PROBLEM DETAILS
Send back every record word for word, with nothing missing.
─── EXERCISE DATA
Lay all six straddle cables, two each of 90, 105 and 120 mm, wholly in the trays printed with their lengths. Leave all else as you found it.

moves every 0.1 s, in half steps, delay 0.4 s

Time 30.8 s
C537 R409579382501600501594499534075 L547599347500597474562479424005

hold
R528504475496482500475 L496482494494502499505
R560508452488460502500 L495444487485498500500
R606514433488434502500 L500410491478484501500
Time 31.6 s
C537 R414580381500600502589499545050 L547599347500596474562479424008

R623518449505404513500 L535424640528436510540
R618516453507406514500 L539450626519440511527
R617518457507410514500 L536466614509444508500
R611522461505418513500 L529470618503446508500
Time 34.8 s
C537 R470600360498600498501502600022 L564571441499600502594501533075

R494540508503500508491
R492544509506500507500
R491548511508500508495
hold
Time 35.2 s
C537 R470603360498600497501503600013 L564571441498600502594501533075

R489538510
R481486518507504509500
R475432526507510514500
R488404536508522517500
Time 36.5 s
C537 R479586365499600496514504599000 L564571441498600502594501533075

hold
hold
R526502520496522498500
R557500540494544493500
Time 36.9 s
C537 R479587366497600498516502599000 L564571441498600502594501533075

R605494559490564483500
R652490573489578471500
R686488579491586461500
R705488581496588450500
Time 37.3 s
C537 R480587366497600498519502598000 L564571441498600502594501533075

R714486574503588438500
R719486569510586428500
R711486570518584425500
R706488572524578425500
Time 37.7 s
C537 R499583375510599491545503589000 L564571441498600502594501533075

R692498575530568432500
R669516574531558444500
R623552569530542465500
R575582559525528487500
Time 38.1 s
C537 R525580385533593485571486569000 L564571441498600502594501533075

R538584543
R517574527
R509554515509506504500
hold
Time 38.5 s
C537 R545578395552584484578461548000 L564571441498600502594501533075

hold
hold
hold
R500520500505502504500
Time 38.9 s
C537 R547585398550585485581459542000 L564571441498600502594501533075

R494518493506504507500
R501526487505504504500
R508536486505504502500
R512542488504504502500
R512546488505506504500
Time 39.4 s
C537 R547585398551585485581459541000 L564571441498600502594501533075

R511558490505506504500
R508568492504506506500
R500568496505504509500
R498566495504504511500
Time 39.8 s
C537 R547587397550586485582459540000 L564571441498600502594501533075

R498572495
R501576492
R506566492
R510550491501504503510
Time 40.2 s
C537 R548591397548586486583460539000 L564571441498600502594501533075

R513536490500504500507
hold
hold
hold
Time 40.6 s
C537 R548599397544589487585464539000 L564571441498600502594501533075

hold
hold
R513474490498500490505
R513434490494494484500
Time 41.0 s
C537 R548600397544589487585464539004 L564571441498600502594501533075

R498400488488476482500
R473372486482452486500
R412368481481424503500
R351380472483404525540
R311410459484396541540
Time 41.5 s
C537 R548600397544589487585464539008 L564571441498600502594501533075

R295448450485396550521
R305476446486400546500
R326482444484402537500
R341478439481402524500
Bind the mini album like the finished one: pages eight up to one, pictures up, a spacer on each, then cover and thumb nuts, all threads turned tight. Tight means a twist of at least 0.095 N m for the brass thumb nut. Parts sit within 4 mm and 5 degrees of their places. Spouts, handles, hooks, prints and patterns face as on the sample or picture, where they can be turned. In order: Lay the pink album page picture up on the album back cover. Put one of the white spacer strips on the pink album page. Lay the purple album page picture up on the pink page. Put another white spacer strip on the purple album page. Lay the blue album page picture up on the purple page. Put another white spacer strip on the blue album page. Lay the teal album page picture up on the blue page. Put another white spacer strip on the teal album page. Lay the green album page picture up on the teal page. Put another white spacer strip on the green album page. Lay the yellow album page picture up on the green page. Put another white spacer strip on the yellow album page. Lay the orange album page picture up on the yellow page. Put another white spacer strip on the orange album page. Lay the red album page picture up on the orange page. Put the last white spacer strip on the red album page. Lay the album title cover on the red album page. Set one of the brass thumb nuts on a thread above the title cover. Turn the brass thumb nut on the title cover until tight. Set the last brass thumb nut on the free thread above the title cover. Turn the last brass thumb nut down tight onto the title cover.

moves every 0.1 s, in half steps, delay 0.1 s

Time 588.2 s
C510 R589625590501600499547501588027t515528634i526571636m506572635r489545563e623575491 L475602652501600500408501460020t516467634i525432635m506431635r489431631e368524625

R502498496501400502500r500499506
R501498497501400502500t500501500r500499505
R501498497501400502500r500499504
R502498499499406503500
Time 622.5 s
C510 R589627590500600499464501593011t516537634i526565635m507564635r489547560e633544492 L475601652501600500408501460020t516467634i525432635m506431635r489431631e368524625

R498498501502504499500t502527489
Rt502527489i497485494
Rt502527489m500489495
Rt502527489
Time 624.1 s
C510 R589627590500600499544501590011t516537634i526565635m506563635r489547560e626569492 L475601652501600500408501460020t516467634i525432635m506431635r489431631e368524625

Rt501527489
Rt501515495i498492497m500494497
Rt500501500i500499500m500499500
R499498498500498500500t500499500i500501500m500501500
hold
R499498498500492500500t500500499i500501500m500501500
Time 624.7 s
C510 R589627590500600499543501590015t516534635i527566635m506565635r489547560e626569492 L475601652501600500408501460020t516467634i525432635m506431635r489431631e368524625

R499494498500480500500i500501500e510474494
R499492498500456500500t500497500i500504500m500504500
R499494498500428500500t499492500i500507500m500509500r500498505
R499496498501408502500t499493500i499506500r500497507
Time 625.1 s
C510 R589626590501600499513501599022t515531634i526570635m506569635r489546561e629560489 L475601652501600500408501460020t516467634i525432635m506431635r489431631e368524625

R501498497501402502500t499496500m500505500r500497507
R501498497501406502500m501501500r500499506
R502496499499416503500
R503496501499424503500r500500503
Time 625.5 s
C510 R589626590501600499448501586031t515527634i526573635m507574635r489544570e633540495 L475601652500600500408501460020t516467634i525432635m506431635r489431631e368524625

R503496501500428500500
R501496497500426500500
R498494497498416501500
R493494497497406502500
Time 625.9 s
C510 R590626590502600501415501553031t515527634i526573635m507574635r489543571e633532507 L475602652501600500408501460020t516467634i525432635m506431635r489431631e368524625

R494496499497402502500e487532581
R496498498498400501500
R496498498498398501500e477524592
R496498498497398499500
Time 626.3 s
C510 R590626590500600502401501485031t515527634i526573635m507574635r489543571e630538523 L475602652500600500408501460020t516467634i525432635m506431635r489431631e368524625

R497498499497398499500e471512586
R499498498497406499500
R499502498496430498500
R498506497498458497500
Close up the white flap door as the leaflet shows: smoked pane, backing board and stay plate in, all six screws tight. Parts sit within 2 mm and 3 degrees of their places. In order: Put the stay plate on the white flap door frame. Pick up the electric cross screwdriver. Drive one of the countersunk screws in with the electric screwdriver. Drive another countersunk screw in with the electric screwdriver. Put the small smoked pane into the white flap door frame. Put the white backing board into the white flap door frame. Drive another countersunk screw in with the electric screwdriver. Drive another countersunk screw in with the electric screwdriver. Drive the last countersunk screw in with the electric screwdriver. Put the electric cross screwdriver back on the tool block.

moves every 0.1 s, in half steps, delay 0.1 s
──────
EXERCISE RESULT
Lay all six straddle cables, two each of 90, 105 and 120 mm, wholly in the trays printed with their lengths. Leave all else as you found it.

moves every 0.1 s, in half steps, delay 0.4 s

Time 30.8 s
C537 R409579382501600501594499534075 L547599347500597474562479424005

hold
R528504475496482500475 L496482494494502499505
R560508452488460502500 L495444487485498500500
R606514433488434502500 L500410491478484501500
Time 31.6 s
C537 R414580381500600502589499545050 L547599347500596474562479424008

R623518449505404513500 L535424640528436510540
R618516453507406514500 L539450626519440511527
R617518457507410514500 L536466614509444508500
R611522461505418513500 L529470618503446508500
Time 34.8 s
C537 R470600360498600498501502600022 L564571441499600502594501533075

R494540508503500508491
R492544509506500507500
R491548511508500508495
hold
Time 35.2 s
C537 R470603360498600497501503600013 L564571441498600502594501533075

R489538510
R481486518507504509500
R475432526507510514500
R488404536508522517500
Time 36.5 s
C537 R479586365499600496514504599000 L564571441498600502594501533075

hold
hold
R526502520496522498500
R557500540494544493500
Time 36.9 s
C537 R479587366497600498516502599000 L564571441498600502594501533075

R605494559490564483500
R652490573489578471500
R686488579491586461500
R705488581496588450500
Time 37.3 s
C537 R480587366497600498519502598000 L564571441498600502594501533075

R714486574503588438500
R719486569510586428500
R711486570518584425500
R706488572524578425500
Time 37.7 s
C537 R499583375510599491545503589000 L564571441498600502594501533075

R692498575530568432500
R669516574531558444500
R623552569530542465500
R575582559525528487500
Time 38.1 s
C537 R525580385533593485571486569000 L564571441498600502594501533075

R538584543
R517574527
R509554515509506504500
hold
Time 38.5 s
C537 R545578395552584484578461548000 L564571441498600502594501533075

hold
hold
hold
R500520500505502504500
Time 38.9 s
C537 R547585398550585485581459542000 L564571441498600502594501533075

R494518493506504507500
R501526487505504504500
R508536486505504502500
R512542488504504502500
R512546488505506504500
Time 39.4 s
C537 R547585398551585485581459541000 L564571441498600502594501533075

R511558490505506504500
R508568492504506506500
R500568496505504509500
R498566495504504511500
Time 39.8 s
C537 R547587397550586485582459540000 L564571441498600502594501533075

R498572495
R501576492
R506566492
R510550491501504503510
Time 40.2 s
C537 R548591397548586486583460539000 L564571441498600502594501533075

R513536490500504500507
hold
hold
hold
Time 40.6 s
C537 R548599397544589487585464539000 L564571441498600502594501533075

hold
hold
R513474490498500490505
R513434490494494484500
Time 41.0 s
C537 R548600397544589487585464539004 L564571441498600502594501533075

R498400488488476482500
R473372486482452486500
R412368481481424503500
R351380472483404525540
R311410459484396541540
Time 41.5 s
C537 R548600397544589487585464539008 L564571441498600502594501533075

R295448450485396550521
R305476446486400546500
R326482444484402537500
R341478439481402524500
Bind the mini album like the finished one: pages eight up to one, pictures up, a spacer on each, then cover and thumb nuts, all threads turned tight. Tight means a twist of at least 0.095 N m for the brass thumb nut. Parts sit within 4 mm and 5 degrees of their places. Spouts, handles, hooks, prints and patterns face as on the sample or picture, where they can be turned. In order: Lay the pink album page picture up on the album back cover. Put one of the white spacer strips on the pink album page. Lay the purple album page picture up on the pink page. Put another white spacer strip on the purple album page. Lay the blue album page picture up on the purple page. Put another white spacer strip on the blue album page. Lay the teal album page picture up on the blue page. Put another white spacer strip on the teal album page. Lay the green album page picture up on the teal page. Put another white spacer strip on the green album page. Lay the yellow album page picture up on the green page. Put another white spacer strip on the yellow album page. Lay the orange album page picture up on the yellow page. Put another white spacer strip on the orange album page. Lay the red album page picture up on the orange page. Put the last white spacer strip on the red album page. Lay the album title cover on the red album page. Set one of the brass thumb nuts on a thread above the title cover. Turn the brass thumb nut on the title cover until tight. Set the last brass thumb nut on the free thread above the title cover. Turn the last brass thumb nut down tight onto the title cover.

moves every 0.1 s, in half steps, delay 0.1 s

Time 588.2 s
C510 R589625590501600499547501588027t515528634i526571636m506572635r489545563e623575491 L475602652501600500408501460020t516467634i525432635m506431635r489431631e368524625

R502498496501400502500r500499506
R501498497501400502500t500501500r500499505
R501498497501400502500r500499504
R502498499499406503500
Time 622.5 s
C510 R589627590500600499464501593011t516537634i526565635m507564635r489547560e633544492 L475601652501600500408501460020t516467634i525432635m506431635r489431631e368524625

R498498501502504499500t502527489
Rt502527489i497485494
Rt502527489m500489495
Rt502527489
Time 624.1 s
C510 R589627590500600499544501590011t516537634i526565635m506563635r489547560e626569492 L475601652501600500408501460020t516467634i525432635m506431635r489431631e368524625

Rt501527489
Rt501515495i498492497m500494497
Rt500501500i500499500m500499500
R499498498500498500500t500499500i500501500m500501500
hold
R499498498500492500500t500500499i500501500m500501500
Time 624.7 s
C510 R589627590500600499543501590015t516534635i527566635m506565635r489547560e626569492 L475601652501600500408501460020t516467634i525432635m506431635r489431631e368524625

R499494498500480500500i500501500e510474494
R499492498500456500500t500497500i500504500m500504500
R499494498500428500500t499492500i500507500m500509500r500498505
R499496498501408502500t499493500i499506500r500497507
Time 625.1 s
C510 R589626590501600499513501599022t515531634i526570635m506569635r489546561e629560489 L475601652501600500408501460020t516467634i525432635m506431635r489431631e368524625

R501498497501402502500t499496500m500505500r500497507
R501498497501406502500m501501500r500499506
R502496499499416503500
R503496501499424503500r500500503
Time 625.5 s
C510 R589626590501600499448501586031t515527634i526573635m507574635r489544570e633540495 L475601652500600500408501460020t516467634i525432635m506431635r489431631e368524625

R503496501500428500500
R501496497500426500500
R498494497498416501500
R493494497497406502500
Time 625.9 s
C510 R590626590502600501415501553031t515527634i526573635m507574635r489543571e633532507 L475602652501600500408501460020t516467634i525432635m506431635r489431631e368524625

R494496499497402502500e487532581
R496498498498400501500
R496498498498398501500e477524592
R496498498497398499500
Time 626.3 s
C510 R590626590500600502401501485031t515527634i526573635m507574635r489543571e630538523 L475602652500600500408501460020t516467634i525432635m506431635r489431631e368524625

R497498499497398499500e471512586
R499498498497406499500
R499502498496430498500
R498506497498458497500
Close up the white flap door as the leaflet shows: smoked pane, backing board and stay plate in, all six screws tight. Parts sit within 2 mm and 3 degrees of their places. In order: Put the stay plate on the white flap door frame. Pick up the electric cross screwdriver. Drive one of the countersunk screws in with the electric screwdriver. Drive another countersunk screw in with the electric screwdriver. Put the small smoked pane into the white flap door frame. Put the white backing board into the white flap door frame. Drive another countersunk screw in with the electric screwdriver. Drive another countersunk screw in with the electric screwdriver. Drive the last countersunk screw in with the electric screwdriver. Put the electric cross screwdriver back on the tool block.

moves every 0.1 s, in half steps, delay 0.1 s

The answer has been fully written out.